Three Takeaways from Snap’s Q1 2020 Earnings: What Advertisers Need to Know

Snap Inc. reported strong gains in both users and revenues in its Q1 2020 earnings on April 21, despite growing concerns about the impact of the coronavirus on worldwide ad budgets. Here are three takeaways for advertisers.

The coronavirus hasn’t materially hurt Snap’s ad revenues—yet.

Snap reported $462 million in revenues in Q1, up 44% from the previous year. That was far better performance than many had expected it would report. The company’s worldwide revenues grew about 58% in January and February, and even though growth fell to just 25% in March (when the pandemic ramped up), the gains from the first two months helped the company end the quarter solidly.

However, the picture for Q2 is unclear. Snap didn’t provide guidance for the full quarter, citing uncertainty related to the worldwide economic recovery. But it took the unusual step of providing revenue growth figures for the first few weeks of April. It said that from April 1 to 19, worldwide revenue grew an estimated 15% compared with the same period in 2019. In the most recent week, growth was an estimated 11%. Although those percentages are well below what the company saw in Q1, the fact that Snap saw gains at all in the first few weeks of the quarter is a positive sign.

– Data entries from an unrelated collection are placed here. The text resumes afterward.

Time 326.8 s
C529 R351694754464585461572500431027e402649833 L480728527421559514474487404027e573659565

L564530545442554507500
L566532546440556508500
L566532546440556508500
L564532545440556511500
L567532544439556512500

The advertiser mix on Snapchat may have helped its performance in Q1 and may continue to help it in Q2. It has relatively fewer small-business advertisers than Facebook and Instagram do, and more large advertisers have been willing to commit to using Snapchat on a regular basis. In prepared remarks delivered during the investor conference call, Jeremi Gorman, Snap’s chief business officer, said the company “doubled the amount of money committed via upfronts in 2020 vs. 2019.”

In our early-March forecast, we estimated that Snapchat would have worldwide ad revenues of $2.20 billion this year, up from $1.51 billion in 2019. That’s an increase of 46.1%, the second-fastest growth rate for the social networks after Instagram. We will be updating our forecast again in June.

Direct-response advertising now makes up half of Snap’s revenues.

Snap said direct-response advertising now accounts for more than half of its worldwide revenues. That may come as a surprise to those who still think that Snapchat is mainly a brand-advertising platform. But Snap has worked hard over the past few years to build out measurement capabilities and ad products that appeal to direct marketers, causing direct-response revenues to nearly double as a share of total ad revenues in the past two years.

So, what has Snap done right? It has introduced some of the same ad products the other social platforms offer, such as a conversion-tracking advertising pixel, the ability to optimize ad bidding based on conversion events such as app installs, and improved ad-targeting capabilities. That has attracted performance advertisers who already buy those types of ads on the other platforms. But Snap also has focused on offering unique ad products that involve AR, and it has made it easier to buy those types of ads on a self-serve basis.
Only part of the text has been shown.